EX-5.1 2 jwn-10132015xex51.htm EX-5.1 Exhibit


EXHIBIT 5.1


                                        
October 13, 2015


Nordstrom, Inc.
1617 Sixth Avenue, 6th Floor
Seattle, Washington 98101

Dear Sir or Madam:

We have acted as counsel for Nordstrom, Inc. (the “Company”) in connection with the preparation and filing with the Securities and Exchange Commission of the registration statement on Form S-8 (the “Registration Statement”) relating to the registration under the Securities Act of 1933, as amended (the “Act”), of 20,000 shares of Common Stock (the “Shares”) issuable under the Trunk Club Newco, Inc. 2010 Equity Incentive Plan (the “Plan”).
In rendering this opinion letter, we have relied as to matters of material fact upon the representations of members of the Company’s management; however, we have no reason to believe that any such representations are incorrect or incomplete.
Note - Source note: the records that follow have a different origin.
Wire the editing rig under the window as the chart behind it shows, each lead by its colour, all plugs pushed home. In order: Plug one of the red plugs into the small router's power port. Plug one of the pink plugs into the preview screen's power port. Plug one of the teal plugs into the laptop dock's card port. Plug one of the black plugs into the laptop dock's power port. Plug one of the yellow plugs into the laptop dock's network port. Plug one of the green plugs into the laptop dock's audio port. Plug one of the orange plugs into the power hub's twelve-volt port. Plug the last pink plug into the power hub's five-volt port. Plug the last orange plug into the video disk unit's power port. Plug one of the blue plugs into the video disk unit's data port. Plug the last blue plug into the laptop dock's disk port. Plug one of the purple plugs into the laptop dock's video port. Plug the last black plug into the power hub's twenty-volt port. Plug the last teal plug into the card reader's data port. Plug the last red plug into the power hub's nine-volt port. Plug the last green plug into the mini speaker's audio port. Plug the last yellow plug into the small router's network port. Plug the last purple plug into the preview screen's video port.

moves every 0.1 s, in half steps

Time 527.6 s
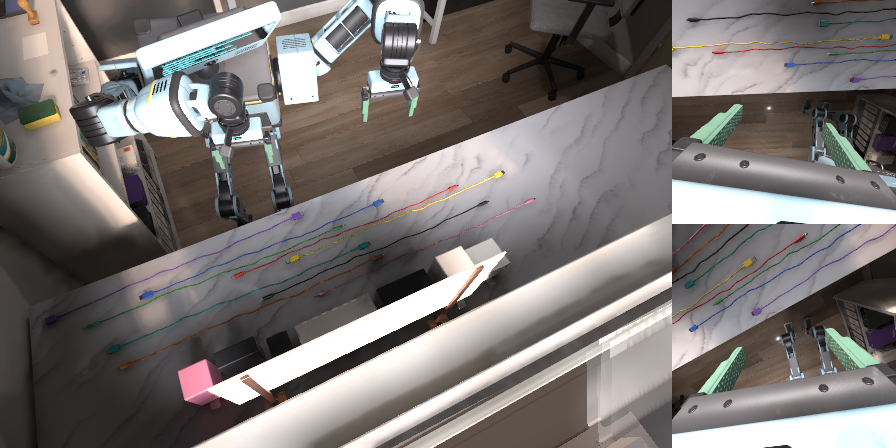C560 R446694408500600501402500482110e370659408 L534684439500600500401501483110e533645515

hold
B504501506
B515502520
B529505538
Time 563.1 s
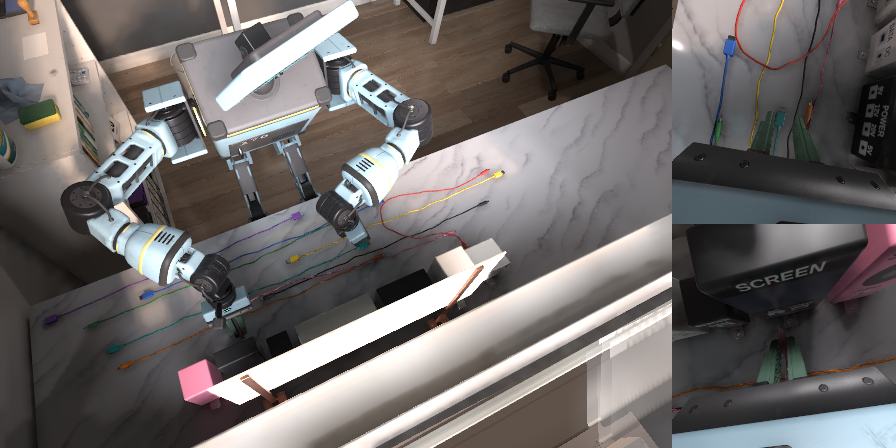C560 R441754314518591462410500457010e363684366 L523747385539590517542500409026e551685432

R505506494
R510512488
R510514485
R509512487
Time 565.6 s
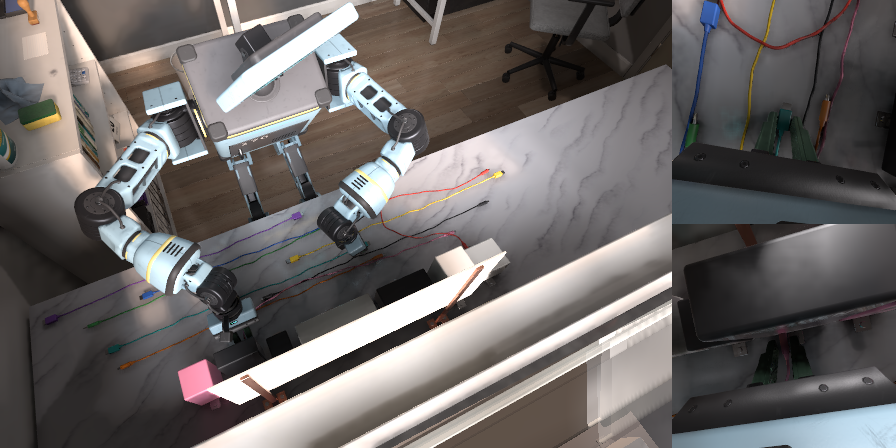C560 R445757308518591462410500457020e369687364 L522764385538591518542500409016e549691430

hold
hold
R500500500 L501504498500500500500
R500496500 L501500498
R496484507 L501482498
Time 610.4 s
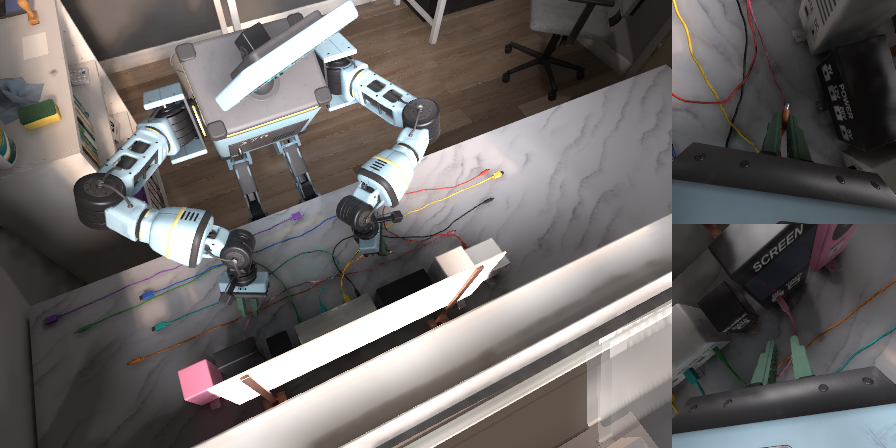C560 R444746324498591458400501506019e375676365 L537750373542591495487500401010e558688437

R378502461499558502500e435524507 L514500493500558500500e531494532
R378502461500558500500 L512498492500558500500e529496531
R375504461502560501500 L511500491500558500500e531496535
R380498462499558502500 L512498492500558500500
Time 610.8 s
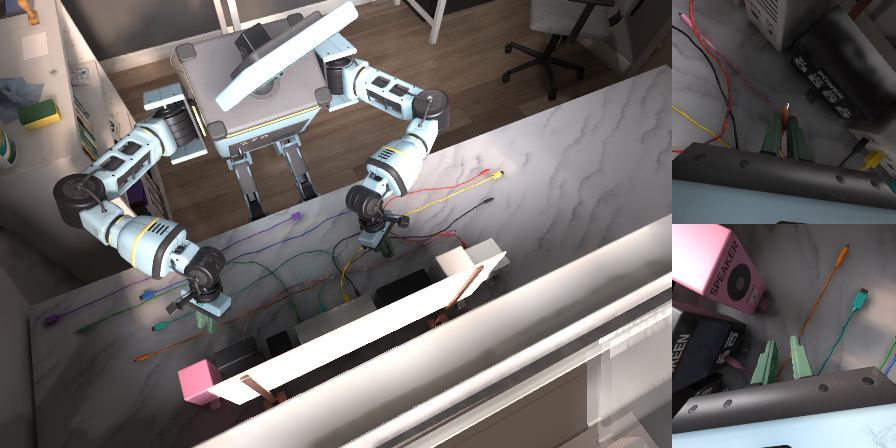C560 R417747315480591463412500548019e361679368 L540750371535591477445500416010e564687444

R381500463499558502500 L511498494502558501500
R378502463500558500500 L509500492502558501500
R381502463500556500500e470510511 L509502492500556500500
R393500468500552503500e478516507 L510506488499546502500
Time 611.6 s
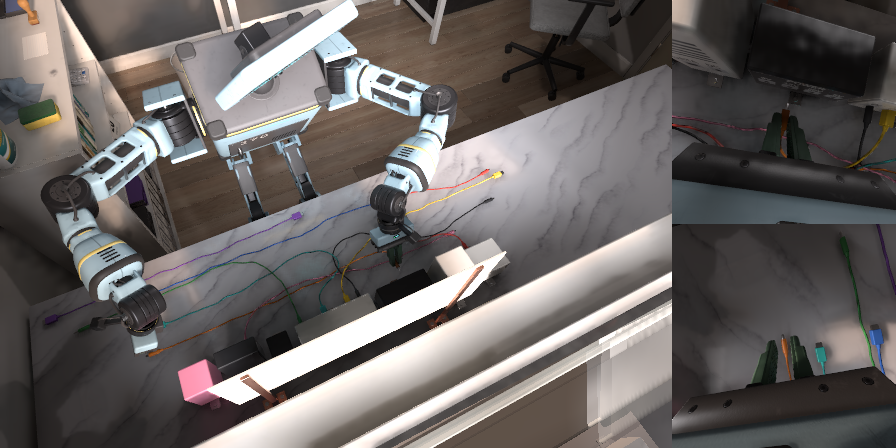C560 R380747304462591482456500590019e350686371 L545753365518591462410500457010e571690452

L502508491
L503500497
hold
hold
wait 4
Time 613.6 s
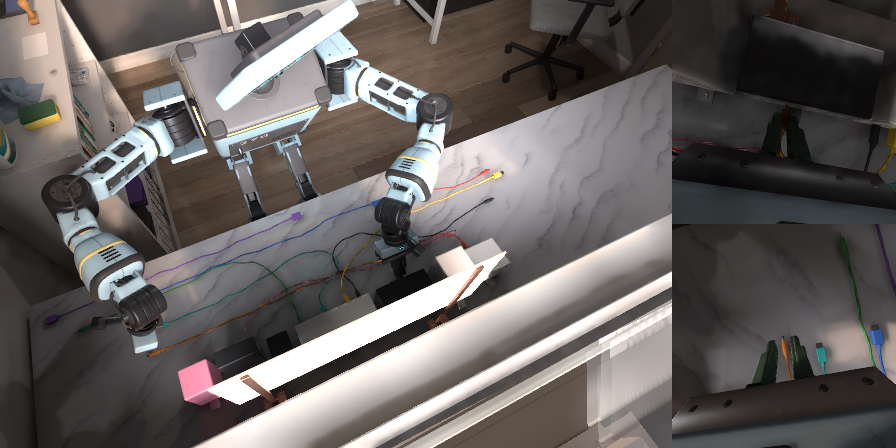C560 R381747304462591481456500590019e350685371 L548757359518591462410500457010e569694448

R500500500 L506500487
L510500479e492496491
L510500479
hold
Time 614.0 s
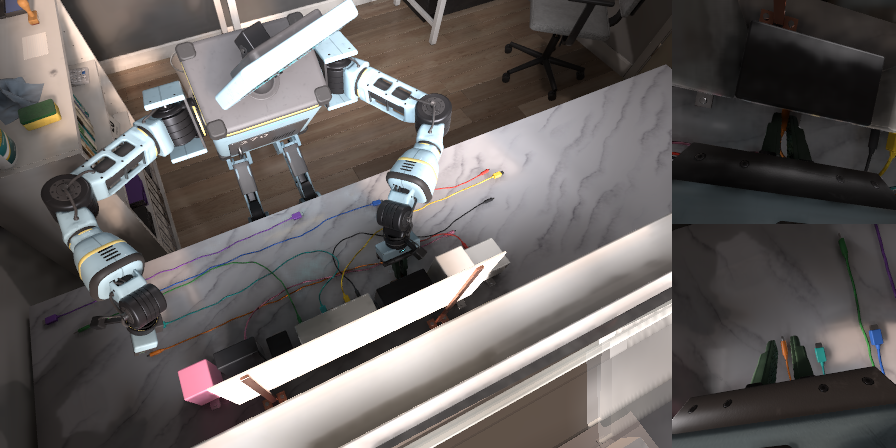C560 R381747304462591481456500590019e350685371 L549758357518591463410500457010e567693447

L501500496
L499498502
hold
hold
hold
We have assumed the genuineness of all signatures, the authenticity of all documents submitted to us as originals, the conformity to original documents of all documents submitted to us as copies and the authenticity of the originals of such copies. In connection with this letter, we have concerned ourselves solely with the application of the laws of the State of Washington and the laws of the United States, and no opinion is expressed herein concerning the possible effects of the laws of any other jurisdiction.
For purposes of this opinion letter, we have made such investigations of fact and law, and examined such documents and instruments, or copies thereof established to our satisfaction to be true and correct copies thereof, as we have deemed necessary under the circumstances.
Subject to the foregoing and in reliance thereon, we are of the opinion that, upon the issuance and sale of the Shares in accordance with the terms of the Plan, and subject to the Company complying with the terms of the Plan, including, without limitation, receipt of legal consideration in exchange for the Shares issued and, when the Shares shall have been duly registered on the books of the transfer agent and registrar therefore in the name or on behalf of the purchasers or when certificates representing the Shares have been manually signed by an authorized officer of the transfer agent and registrar therefore, the Shares will be validly issued, fully paid and nonassessable securities of the Company. In rendering the foregoing opinion, we have assumed that the Company will comply with all applicable notice requirements regarding uncertificated shares provided in the Washington Business Corporation Act.
The opinions contained in this letter are given as of the date hereof and has been prepared for use in connection with the Registration Statement. We render no opinion as to any matter brought to our attention subsequent to the date hereof. We consent to the use of this opinion as an exhibit to the Registration Statement and further consent to the use of our name wherever appearing in the Registration Statement, including the prospectus constituting a part thereof, and any amendments or supplements thereto. In giving this consent, we do not thereby admit that we are an “expert” within the meaning of the Securities Act of 1933, as amended.